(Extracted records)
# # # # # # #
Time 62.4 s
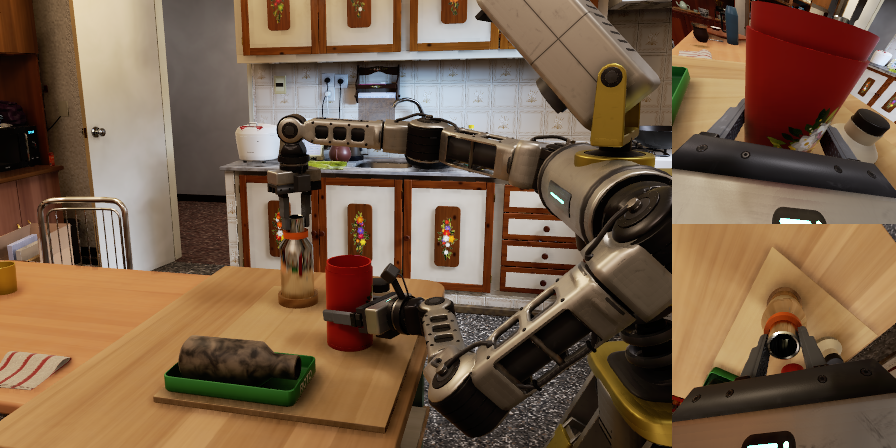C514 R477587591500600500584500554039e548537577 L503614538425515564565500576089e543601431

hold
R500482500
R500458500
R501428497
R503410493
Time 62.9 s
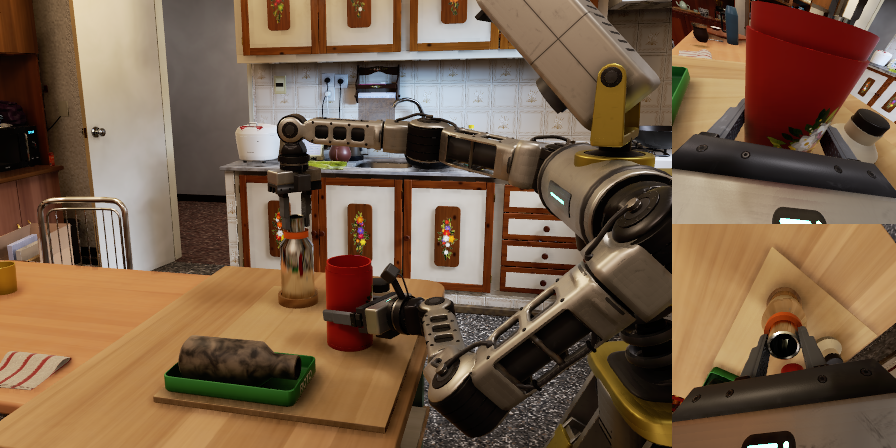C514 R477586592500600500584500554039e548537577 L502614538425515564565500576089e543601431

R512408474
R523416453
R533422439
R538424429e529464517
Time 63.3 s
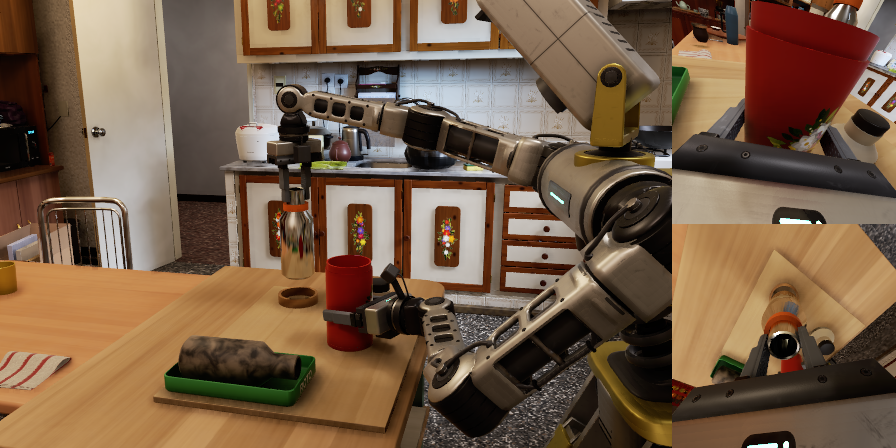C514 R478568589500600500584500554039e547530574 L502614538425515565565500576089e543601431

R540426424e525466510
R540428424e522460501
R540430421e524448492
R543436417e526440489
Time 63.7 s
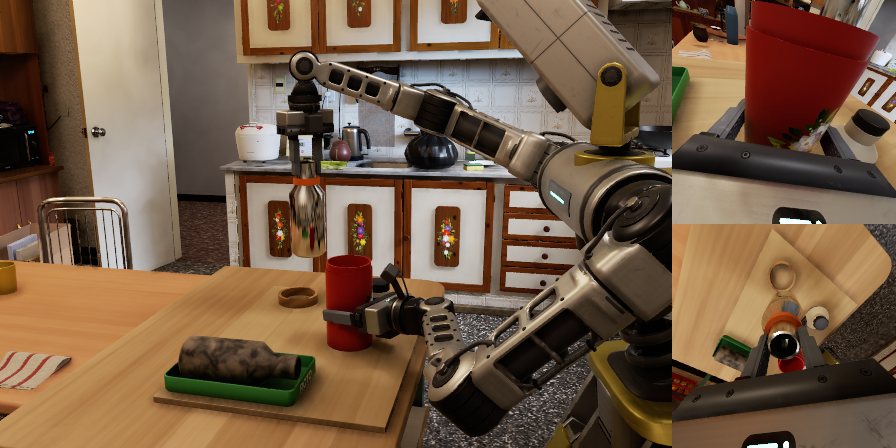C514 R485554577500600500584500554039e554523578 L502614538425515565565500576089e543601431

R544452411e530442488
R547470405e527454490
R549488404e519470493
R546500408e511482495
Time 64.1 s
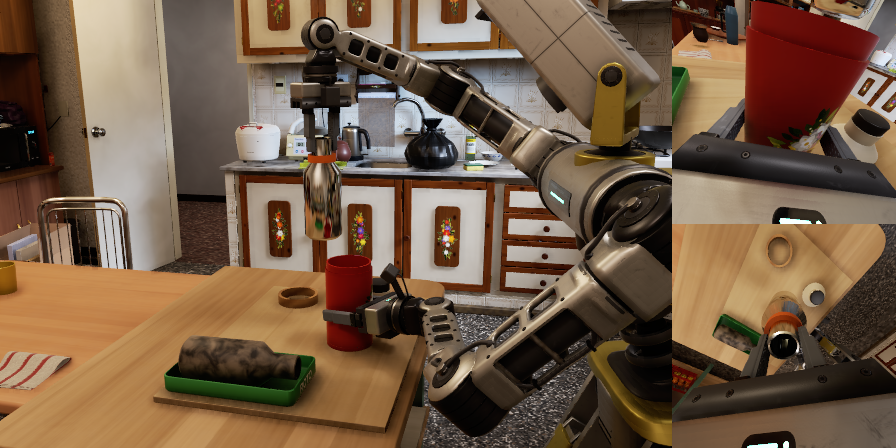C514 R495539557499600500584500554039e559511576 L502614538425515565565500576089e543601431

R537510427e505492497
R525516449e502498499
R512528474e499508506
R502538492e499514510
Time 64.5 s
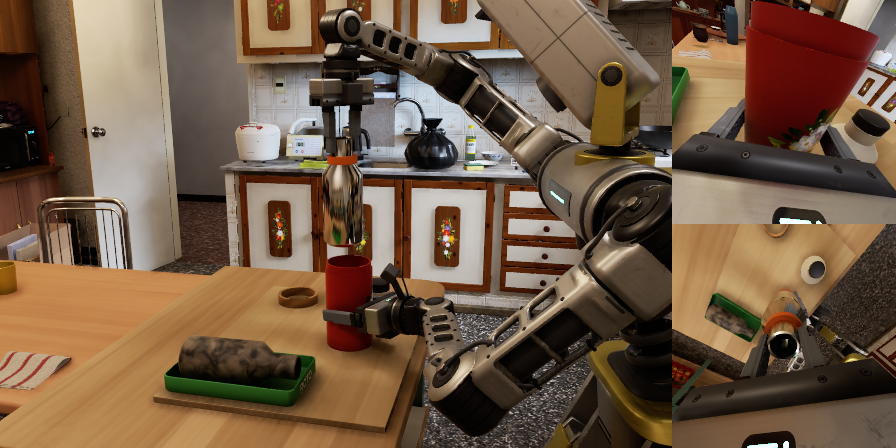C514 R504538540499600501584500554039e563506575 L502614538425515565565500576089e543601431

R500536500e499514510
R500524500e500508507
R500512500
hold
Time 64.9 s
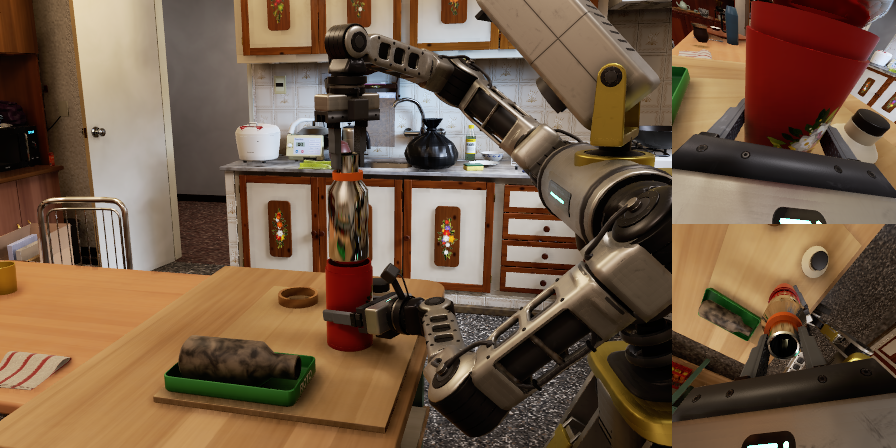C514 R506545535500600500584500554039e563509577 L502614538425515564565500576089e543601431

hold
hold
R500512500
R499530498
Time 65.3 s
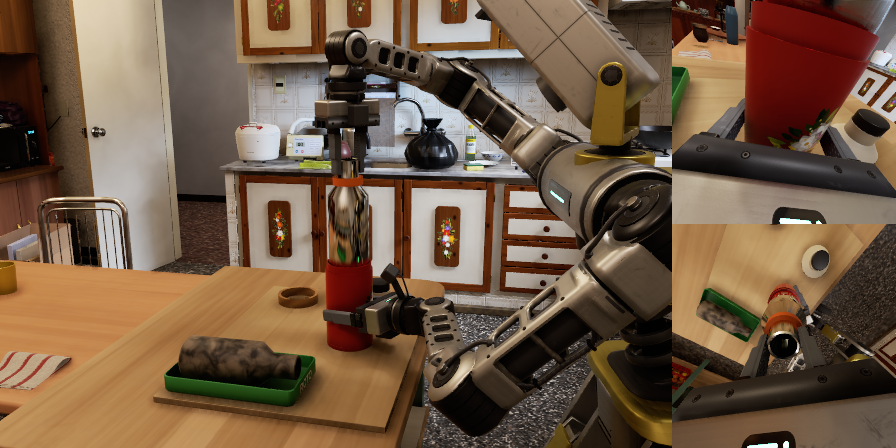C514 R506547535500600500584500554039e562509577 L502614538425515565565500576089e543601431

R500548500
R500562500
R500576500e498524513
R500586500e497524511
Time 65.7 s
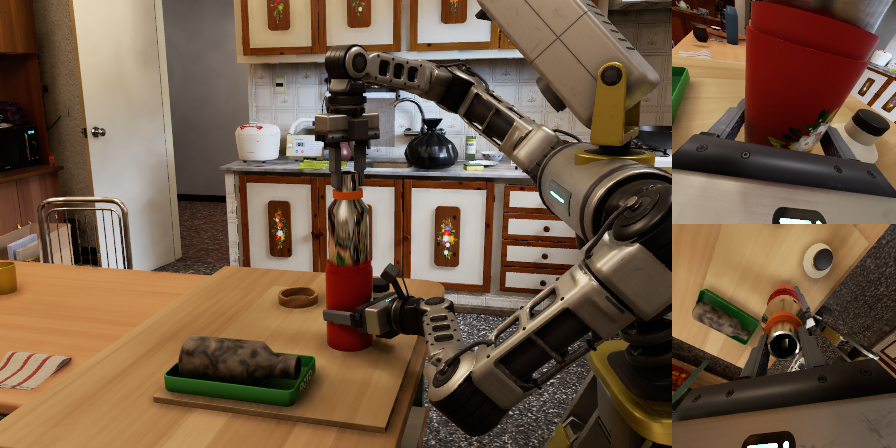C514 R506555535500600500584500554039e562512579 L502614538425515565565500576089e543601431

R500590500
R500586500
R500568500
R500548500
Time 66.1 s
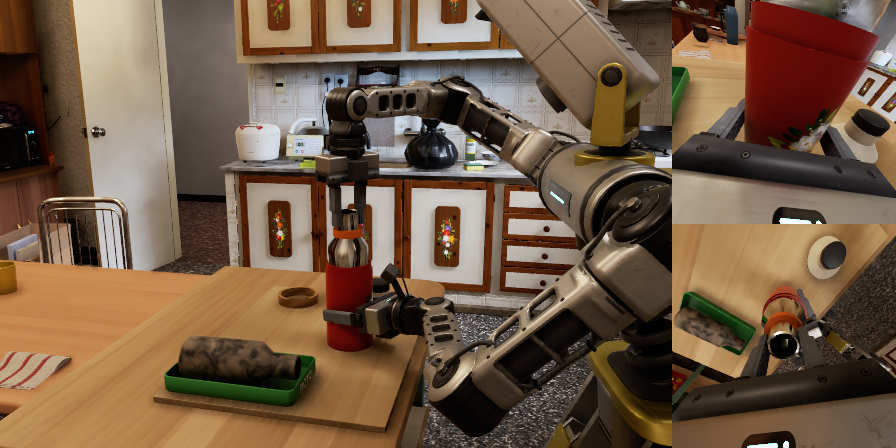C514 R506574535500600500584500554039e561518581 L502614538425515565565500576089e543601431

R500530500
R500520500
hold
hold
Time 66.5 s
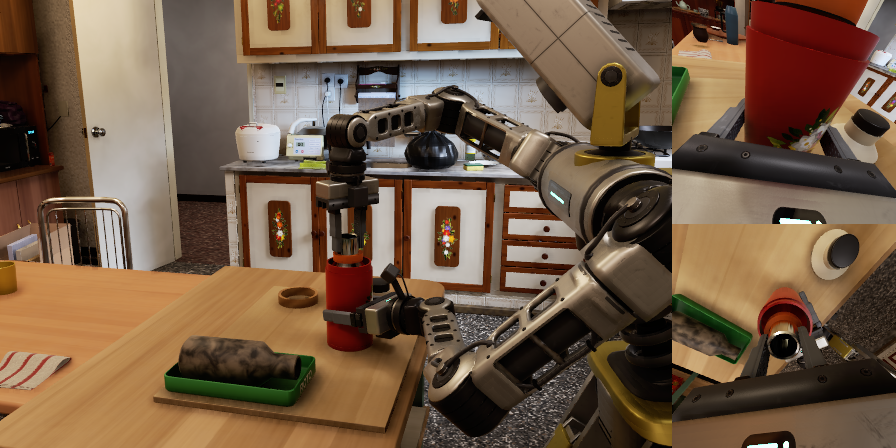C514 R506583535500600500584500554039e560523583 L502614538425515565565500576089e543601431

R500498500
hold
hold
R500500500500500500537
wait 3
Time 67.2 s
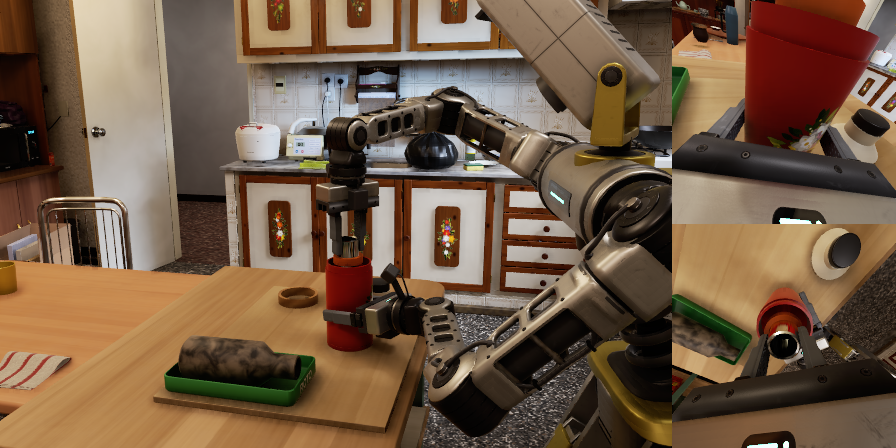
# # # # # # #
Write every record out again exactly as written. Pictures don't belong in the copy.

Time 62.4 s
C514 R477587591500600500584500554039e548537577 L503614538425515564565500576089e543601431

hold
R500482500
R500458500
R501428497
R503410493
Time 62.9 s
C514 R477586592500600500584500554039e548537577 L502614538425515564565500576089e543601431

R512408474
R523416453
R533422439
R538424429e529464517
Time 63.3 s
C514 R478568589500600500584500554039e547530574 L502614538425515565565500576089e543601431

R540426424e525466510
R540428424e522460501
R540430421e524448492
R543436417e526440489
Time 63.7 s
C514 R485554577500600500584500554039e554523578 L502614538425515565565500576089e543601431

R544452411e530442488
R547470405e527454490
R549488404e519470493
R546500408e511482495
Time 64.1 s
C514 R495539557499600500584500554039e559511576 L502614538425515565565500576089e543601431

R537510427e505492497
R525516449e502498499
R512528474e499508506
R502538492e499514510
Time 64.5 s
C514 R504538540499600501584500554039e563506575 L502614538425515565565500576089e543601431

R500536500e499514510
R500524500e500508507
R500512500
hold
Time 64.9 s
C514 R506545535500600500584500554039e563509577 L502614538425515564565500576089e543601431

hold
hold
R500512500
R499530498
Time 65.3 s
C514 R506547535500600500584500554039e562509577 L502614538425515565565500576089e543601431

R500548500
R500562500
R500576500e498524513
R500586500e497524511
Time 65.7 s
C514 R506555535500600500584500554039e562512579 L502614538425515565565500576089e543601431

R500590500
R500586500
R500568500
R500548500
Time 66.1 s
C514 R506574535500600500584500554039e561518581 L502614538425515565565500576089e543601431

R500530500
R500520500
hold
hold
Time 66.5 s
C514 R506583535500600500584500554039e560523583 L502614538425515565565500576089e543601431

R500498500
hold
hold
R500500500500500500537
wait 3
Time 67.2 s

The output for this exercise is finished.